Я оказалась в большой белой комнате с несколькими кушетками и медицинскими креслами. Мне велено было занять одно из таких. Не прошло и пары минут, как доктор взяла мою руку, начала внимательно рассматривать мои вены, после чего без особых церемоний и нежностей со всей дури вколола мне в руку иголку. По тонкой пластиковой трубочке потекла красная жидкость. Кровь, они брали у меня кровь. И не на анализы. Подняла голову, чувствуя черную рябь перед глазами и увидела свисающий сверху контейнер…
Это продолжалось несколько раз за день. Мне казалось, они собираются выкачать из меня всё. Когда за мной пришли в третий раз, поняла, что идти сама уже не могу. Докторша тоже увидела мое состояние, недовольно цыкнула себе под нос. Подошла ко мне, все так же молча протянув пластиковую бутылку с оказавшейся на вкус гадкой, приторно-сладкой жидкостью— разведенным в воде сахаром, видимо, призванным повысить глюкозу и придать мне хоть немного сил. Но приходить в себя особо времени мне не дали, пусть я, давясь и перебарывая рвотные позывы, осушила гадкий стакан до дна. На пороге тут же появились двое амбалов, в одном из которых я узнала охранника Удава. Потащили меня обратно в процедурную под руки. Единственное, чего мне сейчас хотелось- отключиться и забыться. Просто не думать, просто не анализировать… Наверное, все дело в слабости, от которой по телу разливались страшные холод и озноб.

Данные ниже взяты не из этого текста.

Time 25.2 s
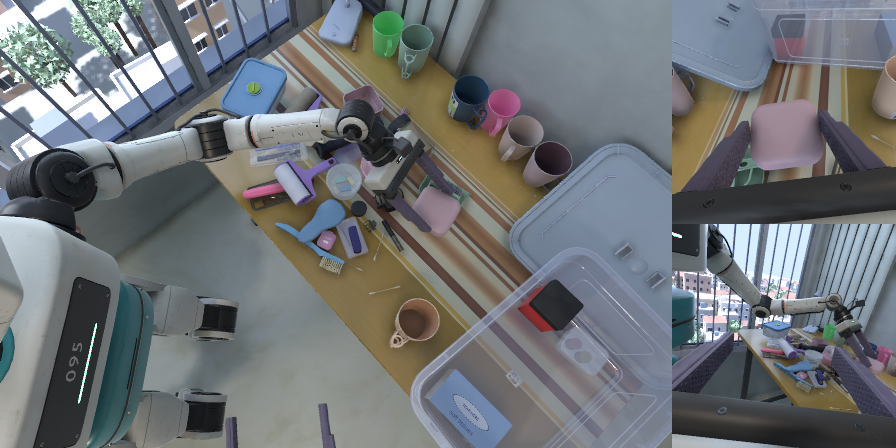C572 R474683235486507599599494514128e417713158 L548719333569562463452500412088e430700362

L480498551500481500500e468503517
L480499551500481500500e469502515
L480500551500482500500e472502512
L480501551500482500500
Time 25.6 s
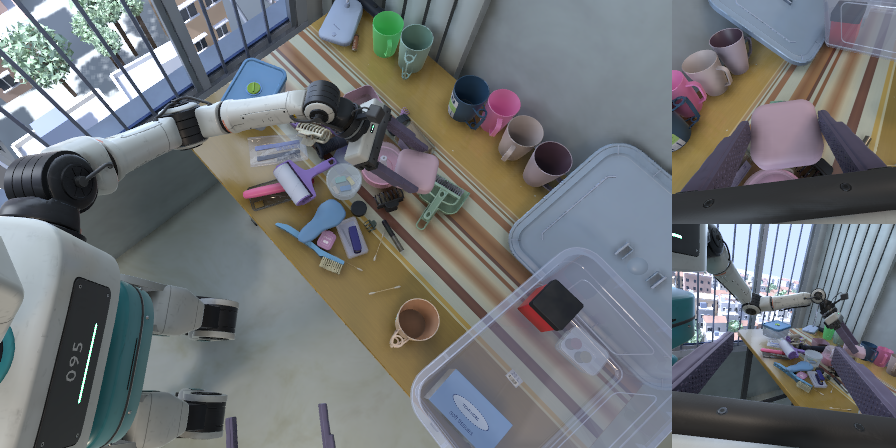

Иголка снова с болезненным нажимом вошла в мою вспухшую плоть, а я закрыла глаза и попыталась подумать о чем-то хорошем… Детство. Лето. Восторженно-обожающий взгляд папы. Критически-нежный мамы… Мамочка, мамочка… И почему я тебя никогда не слушалась… Возможно, тогда бы все сейчас сложилось иначе…

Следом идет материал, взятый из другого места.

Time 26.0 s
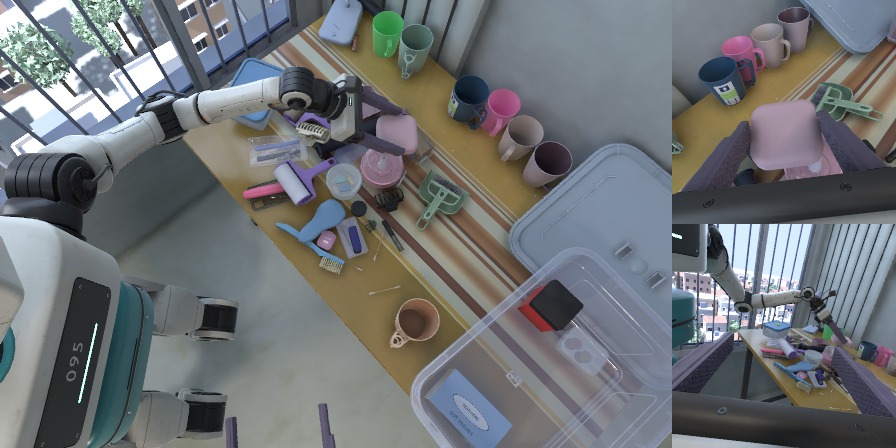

Когда дверь громко скрипнула, ударившись от размаха о стену, я даже не открыла глаза. Чего еще я там не видела? Какую еще гадость они учудят? Или они привели очередную жертву на заклание? Я ведь узнала от Нурин, что наша палата далеко не единственная, что «процедурная» здесь используется почти нон-стопом, в этом и была необходимость приводить и уводить меня несколько раз за этот день- здесь проводили манипуляции и с другими постояльцами.
Крики, суета, какой-то странный, доносящийся из коридора шум… Все-таки открываю глаза и вижу, что это не вошли в комнату, а напротив, это так резко из нее выскочили амбалы и докторша. Теперь я была здесь совершенно одна, лишь по прозрачной трубочке из меня продолжала выкачиваться кровь. Между тем, шум за дверью только нарастал. Послышались звуки выстрелов и сдавленные крики, смешанные с короткими женскими визгами. Неразборчивая речь на арабском, эмоциональная, агрессивная.
Я снова посмотрела на торчащий из моей руки шланг. Ухватилась за катетер и дернула, высвобождая руку от кровососа. Встала с кресла, преодолевая головокружение, спотыкаясь и шатаясь, направилась на выход…
Наверное, будь я сейчас более адекватной, наоборот бы, спряталась и притаилась, но мысль о том, что кто-то настиг моих палачей, вибрировала в голове единственно возможной сейчас надеждой, перебивая все другие эмоции и логику. А вдруг там мое спасение? Вдруг там те, кто сможет вызволить меня отсюда. Али?
Я кое-как доковыляла до стены, оперлась на нее, хватаясь за ручку и толкая на себя дверь, которая сейчас казалась мне неподъемной.